MiniMax M3 vs GPT-5.5

On the question of MiniMax M3 vs GPT-5.5, the answer depends on what you value. M3 wins on price, on context size, and on the fact that you can host it yourself. GPT-5.5 is a closed, polished product with broad, proven results.

 

On SWE-Bench Pro, M3’s 59.0% edges past GPT-5.5’s reported 58.6%. That is close, and it is one test. M3’s bigger advantages are the 1-million-token window and a much lower price. The catch is maturity. GPT-5.5 has a long track record and wide tooling support. M3 is days old, and some of its claims still need outside proof.

If your workload is heavy on coding or long documents and you watch costs, M3 deserves a trial. If you need a settled, well-supported model for mixed work, GPT-5.5 is the safer default for now. A short discovery session, like the ones our innovation consulting team runs, can help you score both against your own goals before you pick.

MiniMax M3 Pricing

The MiniMax M3 pricing is the part that turned heads. Standard rates are $0.60 per million input tokens and $2.40 per million output tokens.

For the first week after launch, MiniMax cut that in half: $0.30 input and $1.20 output per million tokens. That puts M3 at roughly one-fifteenth to one-twenty-fifth the operating cost of closed frontier models. VentureBeat reported M3 reaching that performance tier at 5 to 10 percent of the usual cost.

There are also monthly token plans, around $20, $50, and $120. And once the open weights ship, self-hosting removes the per-token bill entirely, though you then pay for your own hardware.

Here is why the price matters in practice. A feature that costs over a cent per call on a premium model can cost a fraction of that on M3. Cheap features that were not worth shipping suddenly pencil out.

AI Compliance and What Open Weights Mean for Your Data

Open weights change the data story. When you self-host M3, your prompts and your customers’ data stay on your own infrastructure. Nothing has to travel to a third-party API. For teams handling regulated data, that is a big deal.

This helps with rules like GDPR, where data residency and control matter. Healthcare and finance teams who must keep records in-house gain a real option. Building that kind of setup safely is its own project, and it is the sort of work our AI development company handles end to end.

Two cautions, though. First, the hosted MiniMax API is run by a company based in China. China’s 2017 National Intelligence Law can require local firms to cooperate with the government. For sensitive data on the hosted API, that belongs in your risk review. Self-hosting the open weights sidesteps most of that concern.

Second, check the license before you build a commercial product on M3. An earlier MiniMax model restricted commercial use without written permission. At launch, M3’s final license terms were not confirmed. Read the actual license when the weights drop, not the headline.

Frequently asked questions

The API is paid, starting at $0.60 per million input tokens. The weights are set to be released for download within about ten days of launch. Even then, “downloadable” does not always mean “free for commercial use,” so read the license.
On MiniMax’s own SWE-Bench Pro test, M3 (59.0%) narrowly beat GPT-5.5 (58.6%).
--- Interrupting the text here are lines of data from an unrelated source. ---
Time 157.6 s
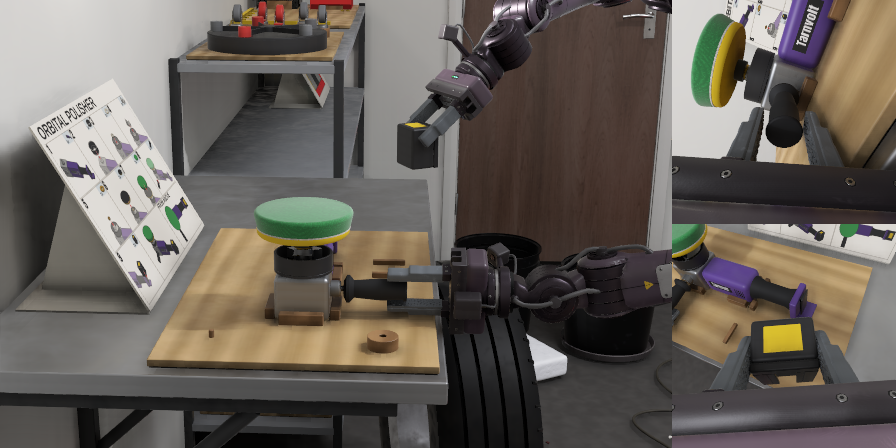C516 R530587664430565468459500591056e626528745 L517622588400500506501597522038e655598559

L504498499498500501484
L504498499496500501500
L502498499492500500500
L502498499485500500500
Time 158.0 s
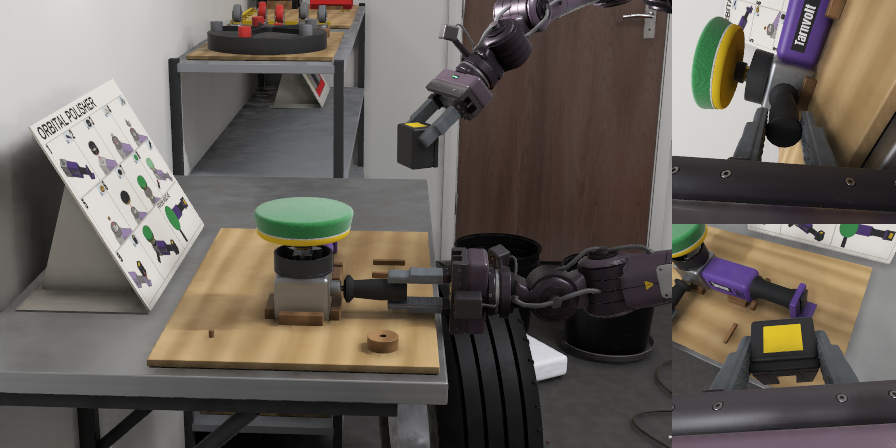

M3 also wins on price and context size. But the scores are vendor-run, and GPT-5.5 is more mature. For most teams, the honest answer is “test both on your own tasks.
That is the plan. MiniMax committed to publishing the open weights on Hugging Face and GitHub. Once they are out, you can run M3 on your own hardware and keep your data in-house.
MiniMax said within roughly ten days of the June 1, 2026 launch. Check Hugging Face and GitHub for the official drop and the technical report.
Its MiniMax Sparse Attention design. By processing only the relevant blocks of a long context, it cuts per-token compute to about one-twentieth of the previous generation. Less compute means a lower price.
It can be, if you self-host the open weights so data never leaves your systems. The hosted API needs more scrutiny because of where the company operates. Run a compliance review either way.